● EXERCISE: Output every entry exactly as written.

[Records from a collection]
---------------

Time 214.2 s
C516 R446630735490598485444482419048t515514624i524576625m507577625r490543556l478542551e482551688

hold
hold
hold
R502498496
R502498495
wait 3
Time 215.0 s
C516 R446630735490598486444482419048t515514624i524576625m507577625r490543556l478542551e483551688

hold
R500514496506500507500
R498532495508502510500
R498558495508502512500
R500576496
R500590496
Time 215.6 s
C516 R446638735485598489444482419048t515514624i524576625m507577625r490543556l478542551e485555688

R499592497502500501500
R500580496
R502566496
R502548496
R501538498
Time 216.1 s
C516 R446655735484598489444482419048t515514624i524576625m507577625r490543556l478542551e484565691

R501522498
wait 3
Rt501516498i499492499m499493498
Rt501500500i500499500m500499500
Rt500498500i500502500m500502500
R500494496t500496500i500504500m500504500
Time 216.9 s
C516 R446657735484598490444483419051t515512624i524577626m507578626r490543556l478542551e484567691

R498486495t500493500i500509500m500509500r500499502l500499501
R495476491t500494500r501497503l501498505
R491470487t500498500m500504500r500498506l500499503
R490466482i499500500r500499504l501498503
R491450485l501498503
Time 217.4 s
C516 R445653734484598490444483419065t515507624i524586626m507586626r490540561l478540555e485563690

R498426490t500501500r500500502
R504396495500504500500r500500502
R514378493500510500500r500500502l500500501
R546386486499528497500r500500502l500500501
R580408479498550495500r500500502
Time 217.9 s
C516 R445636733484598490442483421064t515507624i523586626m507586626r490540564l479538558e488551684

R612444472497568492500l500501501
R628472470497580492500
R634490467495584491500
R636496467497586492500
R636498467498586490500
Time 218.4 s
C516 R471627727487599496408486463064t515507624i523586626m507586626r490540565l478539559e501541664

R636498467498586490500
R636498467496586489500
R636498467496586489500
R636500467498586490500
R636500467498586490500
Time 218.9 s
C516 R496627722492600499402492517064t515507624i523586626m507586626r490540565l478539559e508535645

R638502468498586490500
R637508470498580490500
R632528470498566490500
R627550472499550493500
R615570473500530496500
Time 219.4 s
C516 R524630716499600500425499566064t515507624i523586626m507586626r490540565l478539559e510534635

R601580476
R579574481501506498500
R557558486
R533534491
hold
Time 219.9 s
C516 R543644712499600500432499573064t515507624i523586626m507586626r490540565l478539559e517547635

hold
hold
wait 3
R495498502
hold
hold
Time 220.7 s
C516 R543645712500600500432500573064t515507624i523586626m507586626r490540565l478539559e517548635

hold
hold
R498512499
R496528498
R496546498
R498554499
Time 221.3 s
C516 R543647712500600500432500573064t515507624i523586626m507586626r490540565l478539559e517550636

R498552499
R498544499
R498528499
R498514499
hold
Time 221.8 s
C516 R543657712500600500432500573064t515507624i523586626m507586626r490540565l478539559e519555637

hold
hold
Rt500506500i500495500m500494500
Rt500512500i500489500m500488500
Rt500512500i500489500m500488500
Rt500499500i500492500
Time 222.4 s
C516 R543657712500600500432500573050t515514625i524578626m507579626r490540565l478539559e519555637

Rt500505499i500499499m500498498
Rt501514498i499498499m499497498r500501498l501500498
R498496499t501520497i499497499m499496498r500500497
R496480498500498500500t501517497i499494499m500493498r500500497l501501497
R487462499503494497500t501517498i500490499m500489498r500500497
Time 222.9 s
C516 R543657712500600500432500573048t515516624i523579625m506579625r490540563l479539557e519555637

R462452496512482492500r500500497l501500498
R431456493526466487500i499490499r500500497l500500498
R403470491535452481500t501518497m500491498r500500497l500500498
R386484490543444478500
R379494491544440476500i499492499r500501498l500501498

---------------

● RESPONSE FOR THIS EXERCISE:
Time 214.2 s
C516 R446630735490598485444482419048t515514624i524576625m507577625r490543556l478542551e482551688

hold
hold
hold
R502498496
R502498495
wait 3
Time 215.0 s
C516 R446630735490598486444482419048t515514624i524576625m507577625r490543556l478542551e483551688

hold
R500514496506500507500
R498532495508502510500
R498558495508502512500
R500576496
R500590496
Time 215.6 s
C516 R446638735485598489444482419048t515514624i524576625m507577625r490543556l478542551e485555688

R499592497502500501500
R500580496
R502566496
R502548496
R501538498
Time 216.1 s
C516 R446655735484598489444482419048t515514624i524576625m507577625r490543556l478542551e484565691

R501522498
wait 3
Rt501516498i499492499m499493498
Rt501500500i500499500m500499500
Rt500498500i500502500m500502500
R500494496t500496500i500504500m500504500
Time 216.9 s
C516 R446657735484598490444483419051t515512624i524577626m507578626r490543556l478542551e484567691

R498486495t500493500i500509500m500509500r500499502l500499501
R495476491t500494500r501497503l501498505
R491470487t500498500m500504500r500498506l500499503
R490466482i499500500r500499504l501498503
R491450485l501498503
Time 217.4 s
C516 R445653734484598490444483419065t515507624i524586626m507586626r490540561l478540555e485563690

R498426490t500501500r500500502
R504396495500504500500r500500502
R514378493500510500500r500500502l500500501
R546386486499528497500r500500502l500500501
R580408479498550495500r500500502
Time 217.9 s
C516 R445636733484598490442483421064t515507624i523586626m507586626r490540564l479538558e488551684

R612444472497568492500l500501501
R628472470497580492500
R634490467495584491500
R636496467497586492500
R636498467498586490500
Time 218.4 s
C516 R471627727487599496408486463064t515507624i523586626m507586626r490540565l478539559e501541664

R636498467498586490500
R636498467496586489500
R636498467496586489500
R636500467498586490500
R636500467498586490500
Time 218.9 s
C516 R496627722492600499402492517064t515507624i523586626m507586626r490540565l478539559e508535645

R638502468498586490500
R637508470498580490500
R632528470498566490500
R627550472499550493500
R615570473500530496500
Time 219.4 s
C516 R524630716499600500425499566064t515507624i523586626m507586626r490540565l478539559e510534635

R601580476
R579574481501506498500
R557558486
R533534491
hold
Time 219.9 s
C516 R543644712499600500432499573064t515507624i523586626m507586626r490540565l478539559e517547635

hold
hold
wait 3
R495498502
hold
hold
Time 220.7 s
C516 R543645712500600500432500573064t515507624i523586626m507586626r490540565l478539559e517548635

hold
hold
R498512499
R496528498
R496546498
R498554499
Time 221.3 s
C516 R543647712500600500432500573064t515507624i523586626m507586626r490540565l478539559e517550636

R498552499
R498544499
R498528499
R498514499
hold
Time 221.8 s
C516 R543657712500600500432500573064t515507624i523586626m507586626r490540565l478539559e519555637

hold
hold
Rt500506500i500495500m500494500
Rt500512500i500489500m500488500
Rt500512500i500489500m500488500
Rt500499500i500492500
Time 222.4 s
C516 R543657712500600500432500573050t515514625i524578626m507579626r490540565l478539559e519555637

Rt500505499i500499499m500498498
Rt501514498i499498499m499497498r500501498l501500498
R498496499t501520497i499497499m499496498r500500497
R496480498500498500500t501517497i499494499m500493498r500500497l501501497
R487462499503494497500t501517498i500490499m500489498r500500497
Time 222.9 s
C516 R543657712500600500432500573048t515516624i523579625m506579625r490540563l479539557e519555637

R462452496512482492500r500500497l501500498
R431456493526466487500i499490499r500500497l500500498
R403470491535452481500t501518497m500491498r500500497l500500498
R386484490543444478500
R379494491544440476500i499492499r500501498l500501498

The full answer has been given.